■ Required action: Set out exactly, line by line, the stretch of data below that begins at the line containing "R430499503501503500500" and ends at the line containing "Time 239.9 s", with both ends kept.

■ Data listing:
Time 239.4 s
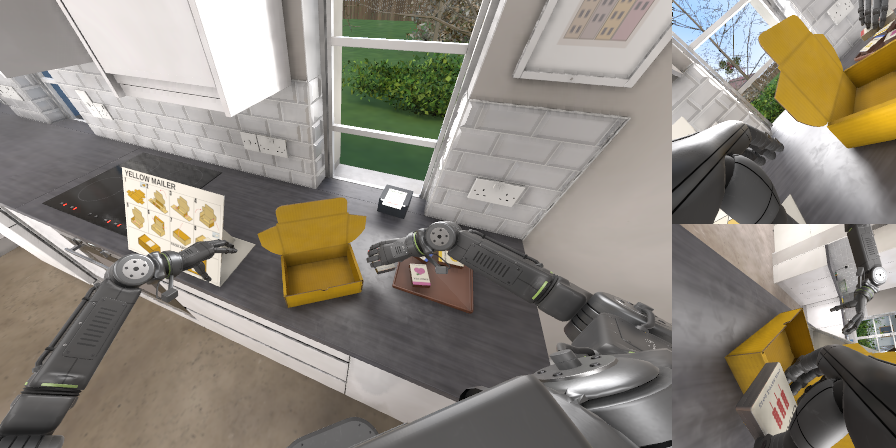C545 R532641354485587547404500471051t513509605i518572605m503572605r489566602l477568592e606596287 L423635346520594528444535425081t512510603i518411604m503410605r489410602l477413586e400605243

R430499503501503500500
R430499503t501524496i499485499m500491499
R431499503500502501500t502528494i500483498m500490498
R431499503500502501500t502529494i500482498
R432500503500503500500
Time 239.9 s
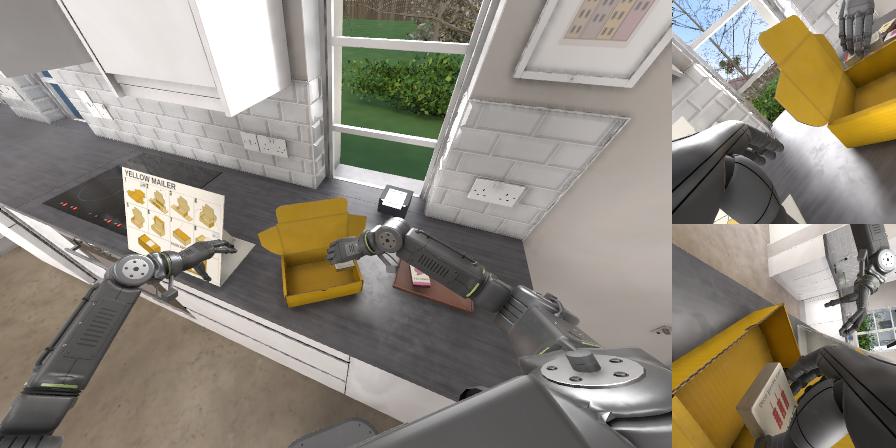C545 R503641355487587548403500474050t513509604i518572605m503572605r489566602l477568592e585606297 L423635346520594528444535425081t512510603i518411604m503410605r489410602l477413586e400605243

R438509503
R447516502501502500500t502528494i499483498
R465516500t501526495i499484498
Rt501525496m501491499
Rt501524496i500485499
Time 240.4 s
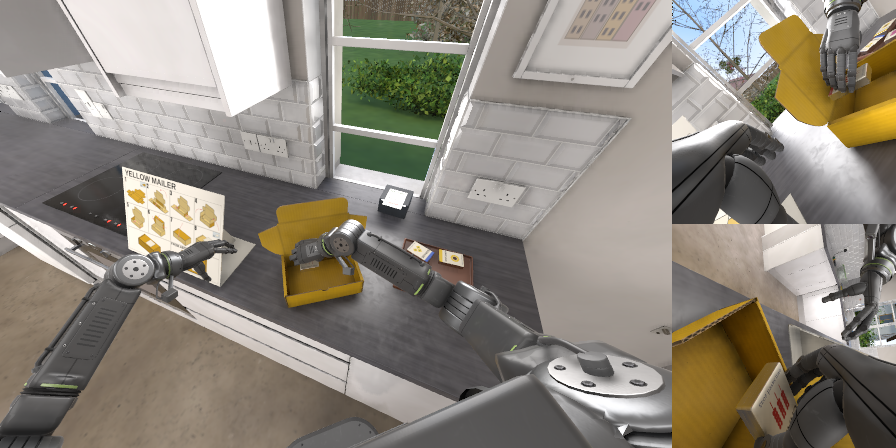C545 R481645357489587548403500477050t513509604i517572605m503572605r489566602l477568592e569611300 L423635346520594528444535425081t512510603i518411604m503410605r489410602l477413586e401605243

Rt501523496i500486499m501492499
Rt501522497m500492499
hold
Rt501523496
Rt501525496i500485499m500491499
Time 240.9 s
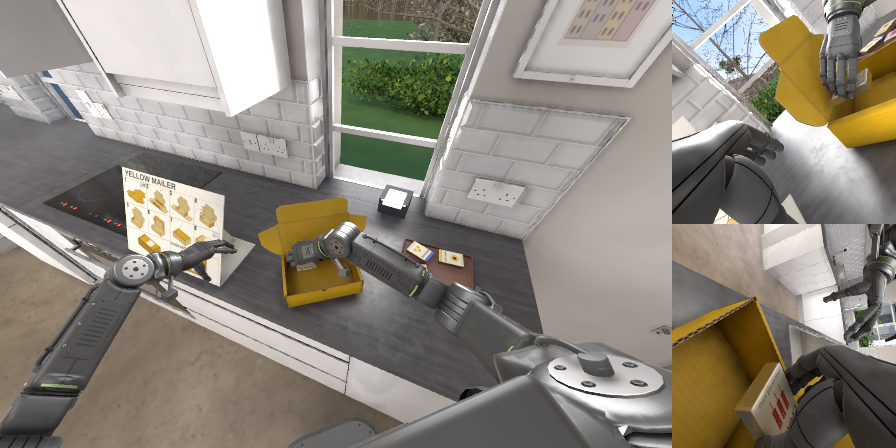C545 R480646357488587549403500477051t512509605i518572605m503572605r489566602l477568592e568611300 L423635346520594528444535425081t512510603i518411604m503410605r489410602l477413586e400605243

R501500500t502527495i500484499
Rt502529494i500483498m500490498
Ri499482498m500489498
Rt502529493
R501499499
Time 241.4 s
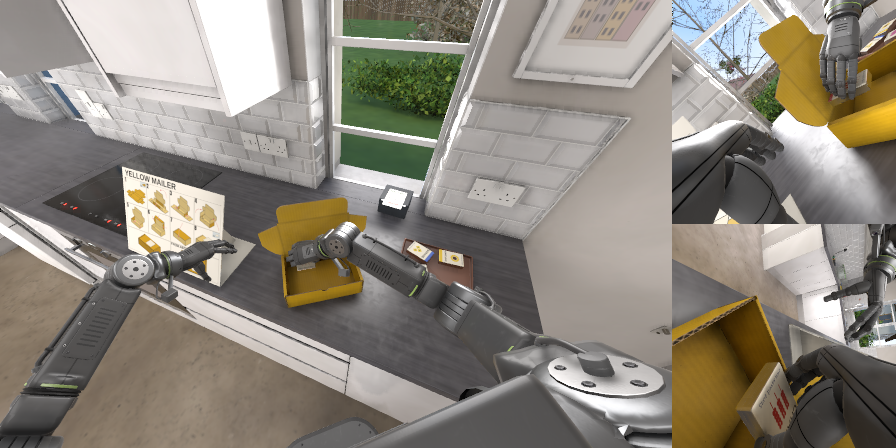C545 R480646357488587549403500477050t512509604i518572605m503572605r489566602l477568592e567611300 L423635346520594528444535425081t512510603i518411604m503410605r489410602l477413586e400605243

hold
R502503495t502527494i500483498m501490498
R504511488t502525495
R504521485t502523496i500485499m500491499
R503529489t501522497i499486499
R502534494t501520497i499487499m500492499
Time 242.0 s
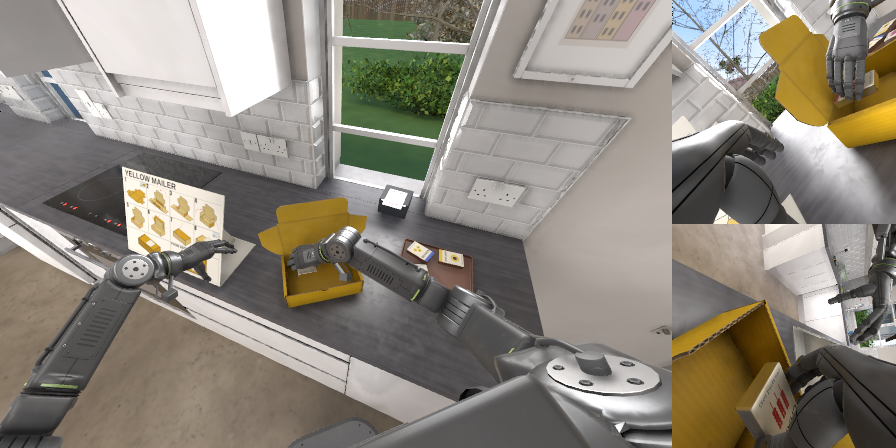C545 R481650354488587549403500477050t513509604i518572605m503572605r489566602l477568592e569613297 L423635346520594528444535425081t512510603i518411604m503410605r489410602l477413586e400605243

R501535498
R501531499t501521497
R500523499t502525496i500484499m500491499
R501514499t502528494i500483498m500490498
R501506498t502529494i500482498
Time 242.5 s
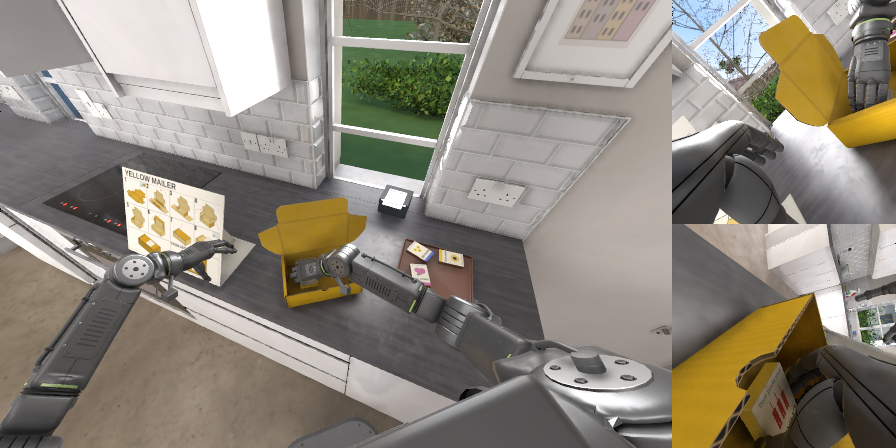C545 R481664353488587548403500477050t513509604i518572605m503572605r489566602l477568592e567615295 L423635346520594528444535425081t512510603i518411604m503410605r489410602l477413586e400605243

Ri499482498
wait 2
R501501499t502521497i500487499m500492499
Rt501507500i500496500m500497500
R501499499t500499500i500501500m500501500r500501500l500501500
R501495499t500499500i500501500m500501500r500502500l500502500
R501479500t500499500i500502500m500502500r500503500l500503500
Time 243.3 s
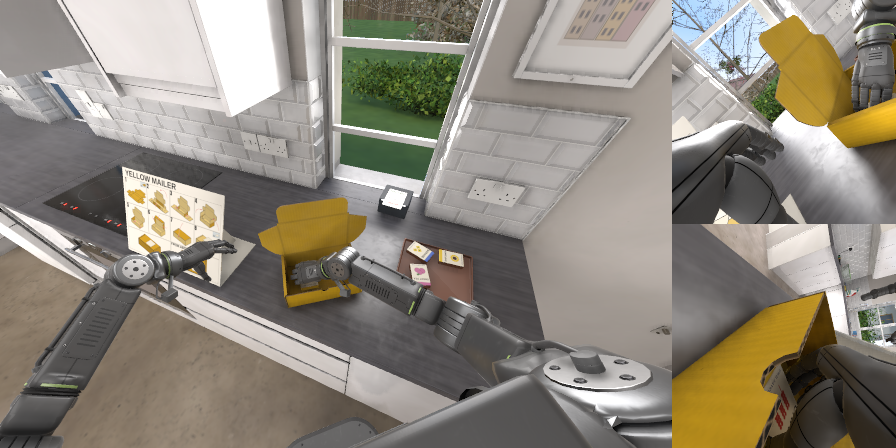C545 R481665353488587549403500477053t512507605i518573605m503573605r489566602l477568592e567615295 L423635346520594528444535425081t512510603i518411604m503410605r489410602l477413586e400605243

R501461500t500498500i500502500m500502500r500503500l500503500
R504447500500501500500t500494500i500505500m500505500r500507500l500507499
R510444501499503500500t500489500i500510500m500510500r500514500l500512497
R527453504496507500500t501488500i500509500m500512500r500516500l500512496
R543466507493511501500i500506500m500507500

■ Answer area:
R430499503501503500500
R430499503t501524496i499485499m500491499
R431499503500502501500t502528494i500483498m500490498
R431499503500502501500t502529494i500482498
R432500503500503500500
Time 239.9 s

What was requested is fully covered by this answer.